喬慕才端起茶碗喝了一口,說道:“我隻告訴他,給陳立誌留一口氣,具體細節,他一概不知。”
薑新禹做恍然狀:“哦,我說呢,他一個電訊科長,怎麼會平白無故的參與到這種任務中……”
他表麵上泰然自若,實則心裡焦急萬分。
——保密局的人撤了之後,穀小麥會拉著一輛板車,趁著夜色的掩護,把陳立誌接到燒餅胡同。
穀小麥之所以肯這麼做,是因為薑新禹告訴他,這是讓他冒充地下黨,套出陳立誌嘴裡的情報。
如果一切進展順利,薑新禹今晚趕到燒餅胡同,給陳立誌做一次外科手術。
到時候,找機會除掉穀小麥,陳立誌就可以安心在燒餅胡同養傷,等待時機送他離開堰津。
現在情況發生了變化,薑新禹要儘快趕到燒餅胡同,必須趕在特務到來之前,讓穀小麥永遠閉嘴!
從站裡出來,薑新禹開車一路疾馳,直奔燒餅胡同方向而去。
二十幾分鐘後,轎車緩緩停在路邊,這裡和燒餅胡同隔著一條街,不用擔心會被人看到。
薑新禹下了車,抄近路來到燒餅胡同。
“篤篤!”
他伸手敲了敲門。
“誰呀?”屋子裡傳來穀小麥的聲音。
薑新禹低聲說道:“是我。
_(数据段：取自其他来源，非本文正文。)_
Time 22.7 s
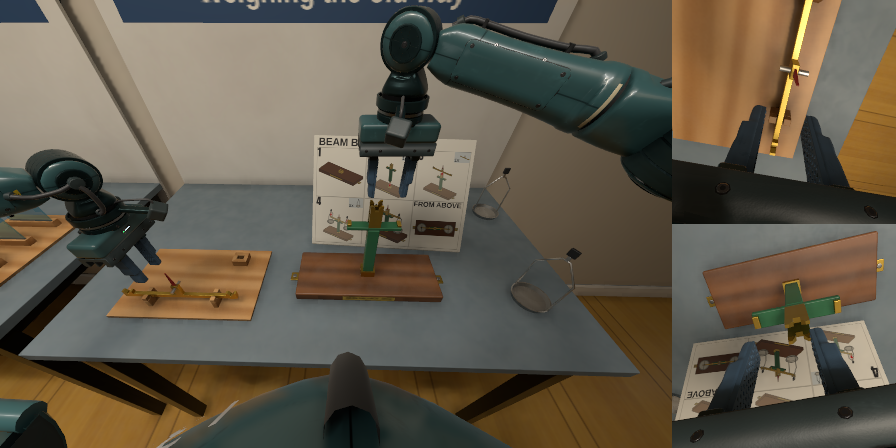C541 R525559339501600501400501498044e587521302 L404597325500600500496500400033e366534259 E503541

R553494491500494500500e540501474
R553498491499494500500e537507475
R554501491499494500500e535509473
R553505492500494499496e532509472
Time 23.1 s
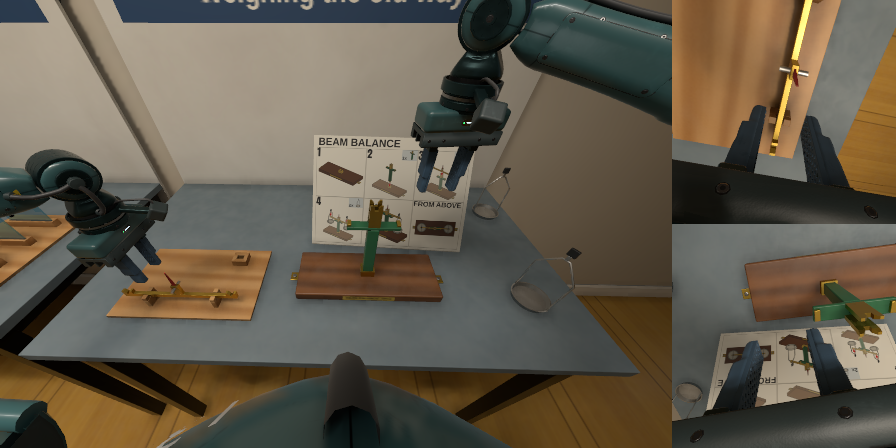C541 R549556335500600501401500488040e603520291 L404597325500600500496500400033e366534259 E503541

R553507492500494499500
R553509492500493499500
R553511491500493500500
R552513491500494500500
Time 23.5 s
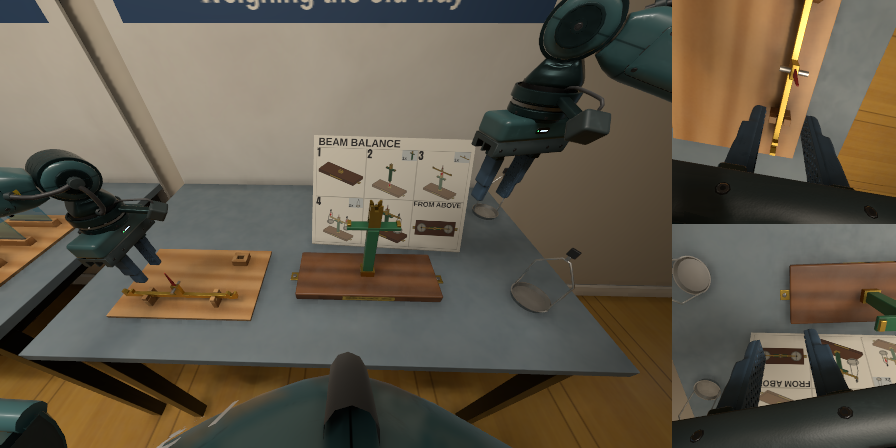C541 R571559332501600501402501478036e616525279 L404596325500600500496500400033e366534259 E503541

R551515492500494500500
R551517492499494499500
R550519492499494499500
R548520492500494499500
”
房門吱呀一聲打開,薑新禹快步走了進去,然後示意穀小麥關上房門。
房子麵積很小,總共就兩間屋子,幾乎能一眼看個通透。
見薑新禹挨間屋子查看,穀小麥當然知道他在找什麼,說道:“薑隊長,我剛才去了亂葬崗……”
陳立誌並不在屋子裡,薑新禹多少有些吃驚,轉臉問道:“怎麼回事?人呢?”
穀小麥說道:“我去了亂葬崗,除了地上的一灘血,啥也沒有。”
“啥也沒有?”
“可不是嘛,我也覺得納悶兒……您說,會不會是憲兵大隊的人,把陳立誌救走了?他原先是當官的,手底下肯定有幾個親信。”
“嗯,倒是有這個可能……”
薑新禹嘴裡敷衍著,心裡卻是清楚的很,保密局已經通知了憲兵大隊,三日之內不許任何人給陳立誌收屍,違令者按照通共罪查辦。
現如今,一旦被扣上通共的罪名,不論最終有無證據,在軍隊裡的前程基本也就算結束了。
當然,有身份背景的軍官,那又另當彆論。
即便是有身份背景,誰也不會主動招惹這樣的麻煩。
陳立誌不在這裡,薑新禹也就放鬆下來,說道:“穀小麥,今天的事,你沒到處亂講吧?”
穀小麥信誓旦旦的說道:“您放心,要是泄露半句,我不得好死!”
“那我就成全你吧……”薑新禹喃喃著說道。
穀小麥問道:“您說啥?”
“我說……噯,那是什麼?”薑新禹伸手指了一下。
穀小麥剛一回身,忽然覺得脖子上一涼,鮮血如同湧泉一樣,瞬間從咽喉處噴濺而出。
穀小麥雙手捂著咽喉,嘴裡發出風箱一樣的荷荷聲,踉蹌著走了幾步,仰麵朝天摔倒在地。
他到死也沒明白,薑新禹為什麼要殺自己。